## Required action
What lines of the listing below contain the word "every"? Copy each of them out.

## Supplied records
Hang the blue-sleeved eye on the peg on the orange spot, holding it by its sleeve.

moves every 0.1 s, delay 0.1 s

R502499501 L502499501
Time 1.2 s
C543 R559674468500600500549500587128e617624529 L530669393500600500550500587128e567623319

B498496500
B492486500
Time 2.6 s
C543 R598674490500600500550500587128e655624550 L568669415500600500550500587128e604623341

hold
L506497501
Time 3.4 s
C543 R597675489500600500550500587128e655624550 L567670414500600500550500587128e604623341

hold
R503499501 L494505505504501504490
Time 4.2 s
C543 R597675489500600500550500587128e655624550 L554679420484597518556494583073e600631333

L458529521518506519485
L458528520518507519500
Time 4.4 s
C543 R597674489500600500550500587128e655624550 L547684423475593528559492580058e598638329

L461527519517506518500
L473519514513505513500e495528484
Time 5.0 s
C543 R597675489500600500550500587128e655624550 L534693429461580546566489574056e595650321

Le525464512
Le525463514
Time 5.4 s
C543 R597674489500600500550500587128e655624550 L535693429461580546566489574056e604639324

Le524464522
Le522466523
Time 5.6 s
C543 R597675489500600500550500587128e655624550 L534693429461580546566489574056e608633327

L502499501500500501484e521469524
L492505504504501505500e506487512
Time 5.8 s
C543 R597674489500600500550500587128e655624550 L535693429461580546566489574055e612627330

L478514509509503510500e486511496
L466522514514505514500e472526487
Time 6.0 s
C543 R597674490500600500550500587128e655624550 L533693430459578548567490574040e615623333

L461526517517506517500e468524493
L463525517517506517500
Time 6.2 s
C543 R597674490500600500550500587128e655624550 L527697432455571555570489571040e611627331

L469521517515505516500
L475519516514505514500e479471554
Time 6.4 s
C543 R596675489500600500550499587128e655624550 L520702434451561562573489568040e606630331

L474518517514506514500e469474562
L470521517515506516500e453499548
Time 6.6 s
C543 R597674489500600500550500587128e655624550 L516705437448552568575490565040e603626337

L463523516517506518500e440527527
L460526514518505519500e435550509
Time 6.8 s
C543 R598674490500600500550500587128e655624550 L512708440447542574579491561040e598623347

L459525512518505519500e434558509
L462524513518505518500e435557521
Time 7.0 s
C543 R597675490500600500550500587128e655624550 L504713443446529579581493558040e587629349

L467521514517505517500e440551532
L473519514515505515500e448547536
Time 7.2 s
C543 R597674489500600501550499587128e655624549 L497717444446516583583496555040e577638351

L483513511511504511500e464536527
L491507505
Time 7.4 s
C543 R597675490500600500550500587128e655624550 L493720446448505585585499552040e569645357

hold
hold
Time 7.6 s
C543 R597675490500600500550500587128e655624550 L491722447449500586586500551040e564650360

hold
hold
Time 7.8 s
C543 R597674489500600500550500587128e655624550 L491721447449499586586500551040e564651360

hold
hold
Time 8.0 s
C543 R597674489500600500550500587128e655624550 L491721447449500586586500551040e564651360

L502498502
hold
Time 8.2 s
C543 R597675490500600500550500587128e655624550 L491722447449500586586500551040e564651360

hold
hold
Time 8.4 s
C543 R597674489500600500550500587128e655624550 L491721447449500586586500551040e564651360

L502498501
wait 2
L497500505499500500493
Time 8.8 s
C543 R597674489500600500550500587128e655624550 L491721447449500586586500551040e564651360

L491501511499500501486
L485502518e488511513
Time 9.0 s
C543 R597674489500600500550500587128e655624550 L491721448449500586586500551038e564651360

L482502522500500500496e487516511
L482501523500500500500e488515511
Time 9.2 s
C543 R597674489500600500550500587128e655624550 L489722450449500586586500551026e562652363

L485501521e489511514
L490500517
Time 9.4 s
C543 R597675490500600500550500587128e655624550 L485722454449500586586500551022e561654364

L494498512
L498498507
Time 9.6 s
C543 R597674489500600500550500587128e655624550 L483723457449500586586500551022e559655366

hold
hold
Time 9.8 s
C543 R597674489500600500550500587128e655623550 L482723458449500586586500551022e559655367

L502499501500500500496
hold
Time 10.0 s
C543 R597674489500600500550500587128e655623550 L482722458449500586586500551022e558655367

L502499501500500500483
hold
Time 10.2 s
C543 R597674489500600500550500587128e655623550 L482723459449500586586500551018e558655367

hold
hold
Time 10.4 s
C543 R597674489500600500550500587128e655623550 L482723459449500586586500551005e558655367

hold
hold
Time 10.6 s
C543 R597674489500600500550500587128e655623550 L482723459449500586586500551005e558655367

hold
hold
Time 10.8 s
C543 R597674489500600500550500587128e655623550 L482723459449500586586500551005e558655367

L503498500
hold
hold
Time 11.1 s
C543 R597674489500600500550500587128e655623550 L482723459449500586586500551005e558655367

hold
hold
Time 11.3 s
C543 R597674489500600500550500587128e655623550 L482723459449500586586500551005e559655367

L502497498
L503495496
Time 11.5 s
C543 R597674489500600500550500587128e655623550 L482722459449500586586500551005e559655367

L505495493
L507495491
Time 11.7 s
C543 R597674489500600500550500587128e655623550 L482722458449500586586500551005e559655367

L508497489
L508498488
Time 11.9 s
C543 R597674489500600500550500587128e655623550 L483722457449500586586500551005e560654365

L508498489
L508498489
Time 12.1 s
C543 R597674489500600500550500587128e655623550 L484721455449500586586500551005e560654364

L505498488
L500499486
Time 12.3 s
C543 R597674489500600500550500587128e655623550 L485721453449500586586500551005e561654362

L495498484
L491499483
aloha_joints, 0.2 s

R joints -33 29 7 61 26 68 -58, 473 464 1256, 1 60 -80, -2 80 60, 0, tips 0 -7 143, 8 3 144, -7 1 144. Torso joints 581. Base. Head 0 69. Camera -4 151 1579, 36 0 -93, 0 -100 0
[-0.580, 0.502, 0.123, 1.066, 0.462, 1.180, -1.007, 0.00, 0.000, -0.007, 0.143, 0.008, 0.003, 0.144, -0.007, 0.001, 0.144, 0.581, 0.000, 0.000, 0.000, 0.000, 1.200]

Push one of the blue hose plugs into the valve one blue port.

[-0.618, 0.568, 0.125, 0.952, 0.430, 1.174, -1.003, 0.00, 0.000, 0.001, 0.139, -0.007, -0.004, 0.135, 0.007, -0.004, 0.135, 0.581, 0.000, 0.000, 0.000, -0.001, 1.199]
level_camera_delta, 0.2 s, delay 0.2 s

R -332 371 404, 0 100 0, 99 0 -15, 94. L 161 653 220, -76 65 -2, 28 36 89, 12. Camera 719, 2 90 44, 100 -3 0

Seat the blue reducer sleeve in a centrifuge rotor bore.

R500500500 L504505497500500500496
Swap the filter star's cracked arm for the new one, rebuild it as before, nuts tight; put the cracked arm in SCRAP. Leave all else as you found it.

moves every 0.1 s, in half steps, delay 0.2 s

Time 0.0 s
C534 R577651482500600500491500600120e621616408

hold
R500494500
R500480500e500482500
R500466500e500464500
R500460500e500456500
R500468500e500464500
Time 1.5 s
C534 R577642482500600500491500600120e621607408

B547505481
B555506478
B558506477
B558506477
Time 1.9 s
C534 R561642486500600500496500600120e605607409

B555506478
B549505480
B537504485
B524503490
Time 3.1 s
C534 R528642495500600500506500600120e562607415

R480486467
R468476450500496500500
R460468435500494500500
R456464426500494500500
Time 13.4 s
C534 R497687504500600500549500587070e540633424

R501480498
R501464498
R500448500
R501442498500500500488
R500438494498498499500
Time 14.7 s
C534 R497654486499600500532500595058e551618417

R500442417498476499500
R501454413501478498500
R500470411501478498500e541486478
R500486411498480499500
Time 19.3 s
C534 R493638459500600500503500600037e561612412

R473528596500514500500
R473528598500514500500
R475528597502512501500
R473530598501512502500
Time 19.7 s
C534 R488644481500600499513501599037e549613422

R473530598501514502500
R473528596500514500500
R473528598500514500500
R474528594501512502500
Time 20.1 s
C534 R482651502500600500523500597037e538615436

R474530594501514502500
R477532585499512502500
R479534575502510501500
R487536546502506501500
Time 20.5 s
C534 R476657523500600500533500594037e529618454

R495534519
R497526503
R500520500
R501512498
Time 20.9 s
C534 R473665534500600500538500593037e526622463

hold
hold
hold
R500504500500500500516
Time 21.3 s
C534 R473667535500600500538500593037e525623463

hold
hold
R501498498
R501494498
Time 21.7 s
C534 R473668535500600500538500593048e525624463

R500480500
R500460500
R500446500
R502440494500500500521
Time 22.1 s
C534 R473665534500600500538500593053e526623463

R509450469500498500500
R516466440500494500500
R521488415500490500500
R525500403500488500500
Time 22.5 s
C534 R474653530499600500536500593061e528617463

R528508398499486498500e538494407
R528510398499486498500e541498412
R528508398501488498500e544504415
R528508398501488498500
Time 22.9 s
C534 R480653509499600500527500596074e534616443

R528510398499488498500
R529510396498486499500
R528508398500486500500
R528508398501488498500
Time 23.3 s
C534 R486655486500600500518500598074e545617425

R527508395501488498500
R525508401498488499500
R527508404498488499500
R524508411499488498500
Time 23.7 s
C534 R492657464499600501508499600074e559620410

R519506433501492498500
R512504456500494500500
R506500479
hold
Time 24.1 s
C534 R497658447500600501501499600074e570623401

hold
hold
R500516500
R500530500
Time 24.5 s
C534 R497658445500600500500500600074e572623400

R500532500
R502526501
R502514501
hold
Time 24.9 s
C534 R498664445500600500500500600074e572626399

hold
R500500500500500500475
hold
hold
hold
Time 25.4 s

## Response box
moves every 0.1 s, delay 0.1 s
moves every 0.1 s, in half steps, delay 0.2 s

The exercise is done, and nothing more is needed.